Gilbert Curtsinger’s plea makes eight “Pappygate” defendants who have pleaded guilty before going to trial and agreed to testify against their co-conspirators. In addition to the nine originally indicted, a tenth defendant was later indicted and pleaded guilty. Former Buffalo Trace security guard Leslie Wright admitted to taking money from Curtsinger on two occasions to ignore him and another man stealing barrels of whiskey from the distillery. The defendants sold some of their stolen whiskey out of their car trunks at area softball games, and according to court documents, the former police chief of Georgetown, Kentucky bought a barrel of whiskey from the group. Greg Reeves cooperated with investigators and was not charged in the case, nor have other customers who bought whiskey from the group and later came forward to work with investigators.

In addition to the five barrels of stolen Bourbon found at the Curtsinger family’s home, the thefts included 195 bottles of the 2013 edition of Pappy Van Winkle Family Reserve 20-year-old Bourbon and 27 bottles of Pappy Van Winkle Family Reserve Rye. The whiskey was stolen from pallets in a Buffalo Trace warehouse in the fall of 2013, and the thieves attempted to  mask their heist by removing cases of whiskey from the interior stacks on a pallet so that no one would notice them missing until after they had been shipped from the distillery. Gilbert Curtsinger worked at the distillery for 26 years, and had access to the loading docks and warehouses. According to the Lexington Herald-Leader, Curtsinger’s attorney claimed Wednesday that her client was not involved in the 2013 Pappy Van Winkle thefts, but Zach Becker notes that the plea agreement Curtsinger signed specifically includes theft and distribution of more than 250 bottles of “Pappy.”

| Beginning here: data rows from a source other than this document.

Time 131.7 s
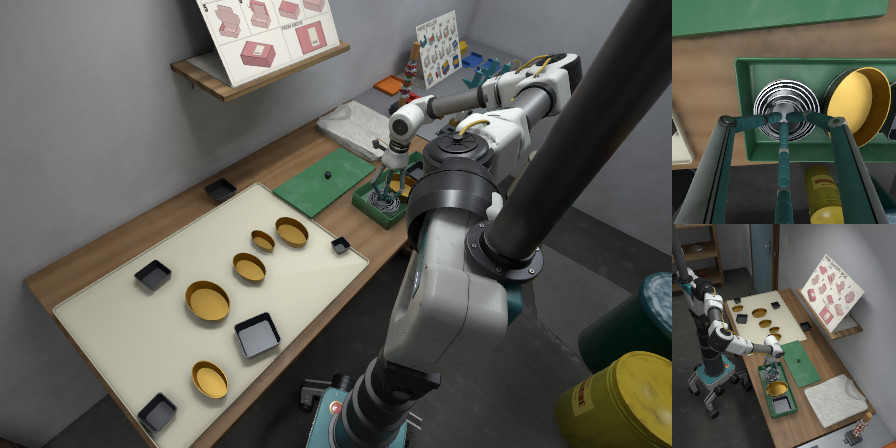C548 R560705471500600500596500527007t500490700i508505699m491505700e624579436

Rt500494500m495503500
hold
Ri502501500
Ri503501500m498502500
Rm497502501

“When you think of Kentucky…you think about Kentucky basketball, you think about Kentucky Fried Chicken, you think of horse racing, and you think of Bourbon,” Becker said. “This is a case that has certainly captured everybody’s sense of the romanticism of the Bourbon industry, and kind of also the dark side of it at times.”

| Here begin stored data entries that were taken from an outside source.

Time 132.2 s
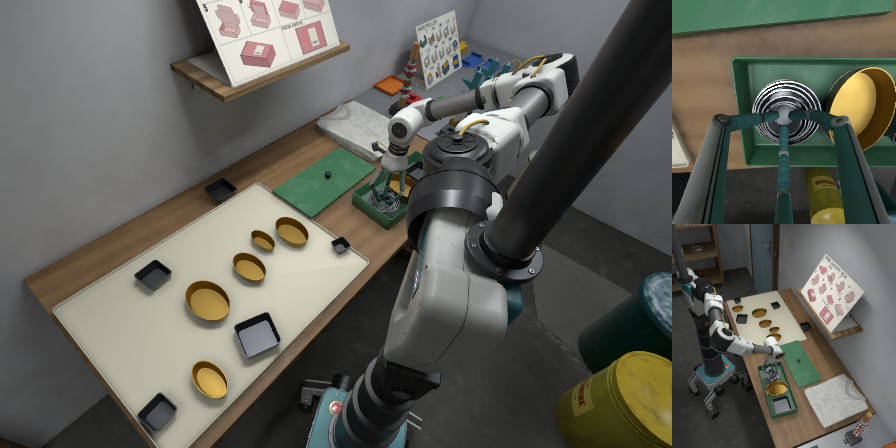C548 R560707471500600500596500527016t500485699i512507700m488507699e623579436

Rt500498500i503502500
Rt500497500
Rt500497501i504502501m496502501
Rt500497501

While the final case in “Pappygate” plays itself out, the stolen whiskey seized by sheriff’s deputies remains in a secure location as evidence. Franklin Circuit Judge Thomas Wingate will issue a ruling on the fate of that whiskey after all of the defendants have been sentenced, and is likely to order that the whiskey be safely destroyed. Becker notes there have been discussions with Buffalo Trace, the Van Winkle family, and Wild Turkey on what should eventually be done with the whiskey, and that environmental safety concerns will also be taken into account.

Becker provided WhiskyCast with a complete list of the whiskies seized during the case:

  • 21 wooden barrels of whiskey – according to Becker, “some full and a few empty”
  • 1 stainless steel barrel of Eagle Rare 17
  • the contents of three barrels that had been bottled by purchasers, and
  • 28 bottles of various Van Winkle whiskies.

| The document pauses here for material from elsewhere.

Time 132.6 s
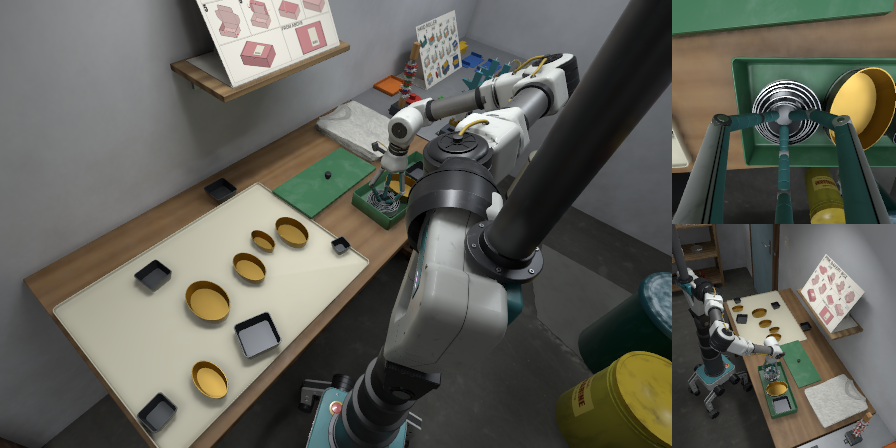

“As a Bourbon collector myself and a Bourbon whiskey fan, I hate to think that it’s going to have to go down a drain, but if that’s what required, and what’s required by law, then we’ll have to buck up,” Becker said, while laughing that he hopes to at least be able to smell some of the “angels share.”

Editor’s note: This story was updated with additional information on the whiskies being held as evidence in the Pappygate case.